In this previous blog post we learned what a binary tree is, how it can be represented, and the different types of binary trees, in conclusion, we’ve said that a binary tree, unlike other data structures, can be browsed in two different ways breath-first search and depth-first search.

This post will be focused on depth-first search.

## What’s depth-first search Tree traversal

The depth-first search is an algorithm that allows you to traverse an entire Tree. The logic is that you keep moving forward until you reach a leaf (a node that hasn’t left or right child) then backtrack according to the method you are using.
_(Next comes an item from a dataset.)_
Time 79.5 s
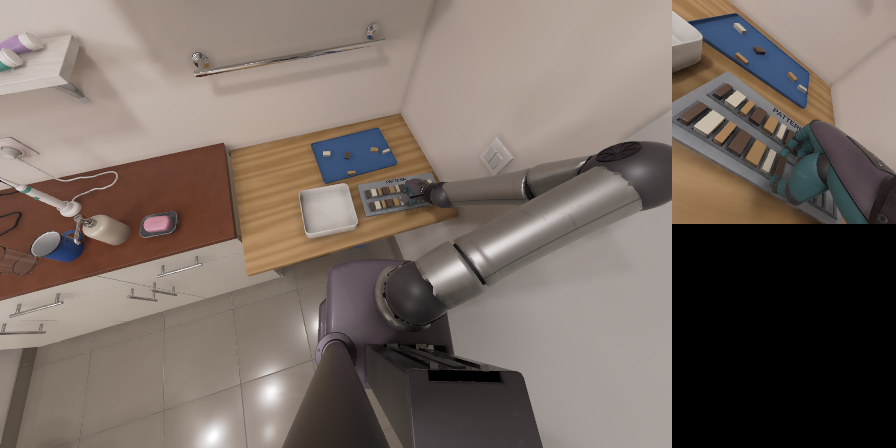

Depth-first search Tree traversal can be written in three ways: Pre Order, In Order, and Post Oder traversal. Each way can be written recursively and iteratively. The way you choose influences the result. Let’s me show you the difference:

## Pre Order

The hint is on the name, Pre-order, when you are writing a pre-order traversal, you access the parent node then the left and the right child. If you traverse the tree above with the Pre Order method your result should be:

Let’s write the recursive and iterative implementation with javascript

### Recursive

```
function dfsPreOrderRecursive(node, arr = []){
if(node){
arr.push(node.val);
if(node.left) dfsPreOrderRecursive(node.left, arr);
if(node.right) dfsPreOrderRecursive(node.right, arr);
}
}
```

** Explanation** since you know in which order you have to access the nodes, recursive methods are mostly straightforward. Here We have to access the parent node and then its children. so we push the current node’s value into the result array, and then check if it has a left or right child, if so we call the function by giving the child node and the result array.

### Iterative

```
function dfsPreOrderIterative(root){
const stack = [root]
const result = [];
let current;
while(stack.length){
current = stack.pop();
result.push(current.val);
if(current.right) stack.push(current.right);
if(current.left) stack.push(current.left);
}
return result;
}
```

** Explanation**: the pre-order traversal is the straightforward method, if there isn’t any constraint you should prior the method. Since we don’t need to check if a node has any children, we push the current node’s value to the result and then check if it has child, if so they will be added into the stack. We push the right left before the right because we are using a stack and it follows the FIFO order.

## In Order

For the in-order traversal, you have to access the left child before backtracking to the parent and then the right child. You have to keep moving forward while your current node has a left child. if you traverse the tree above with the In-Order method your result should be:

Let’s write the recursive and iterative implementation with javascript.

### Recursive

```
function dfsInOrderRecursive(node, arr = []){
if(node){
if(node.left) dfsInOrderRecursive(node.left, arr);
arr.push(node.val);
if(node.right) dfsInOrderRecursive(node.right, arr);
}
return arr;
}
```

** Explanation**: since you know in which order you have to access the nodes, recursive methods are mostly straightforward. Here We have to access the left child before backtracking to the parent and then the right child, so we check if the current node has a left child if so, we call the function by giving the child, once it's done we push the node’s value into the result array and finally we check if a right child exists, if so we call the function by giving the right child.

### Iterative

```
function dfsInOrderIterative(root){
const stack = [];
const result = [];
let current = root;
while(stack.length || current){
while(current){
stack.push(current);
current = current.left;
}
current = stack.pop();
result.push(current.val);
current = current.right;
}
return result;
}
```

** Explanation:** For the in-order traversal, we have to push the left child, the parent and then the right child. That means we have to keep moving forward since there is left child. For the iterative implementation, the current loop while browse all the left child and then if there’s no left child, the current node’s value will be pushed into the result.

## Post Order

For the post-order traversal, you have to access children before backtracking to the parent. You have to keep moving forward while your current node has children. if you traverse the tree above with the post-Order method your result should be:

Let’s write the recursive and iterative implementation with javascript.

### Recursive

```
function dfsPostOrderRecursive(node, arr = []){
if(node){
if(node.left) dfsPostOrderRecursive(node.left, arr);
if(node.right) dfsPostOrderRecursive(node.right, arr);
arr.push(node.val);
}
return arr;
}
```

** Explanation**: since you know in which order you have to access the nodes, recursive methods are mostly straightforward. Here We have to access children before the parent, so we check if the current node has a left or right child if so, we call the function by giving the child and then we push the value into the result array.

### Iterative

```
function dfsPostOrderIterative(root){
const s1 = [root];
const s2 = [];
const result = [];
let current;
while(s1.length){
current = s1.pop();
if(current.left) s1.push(current.left);
if(current.right) s1.push(current.right);
s2.push(current.val);
}
return s2.reverse();
}
```

### Complexity analysis

Every approach that we have seen in this post has the same time and space complexity O(n) even the recursive approach because each recursive function use stack under the hood, to track the elements that you are traversing. Your choice will depend on the question you have to solve.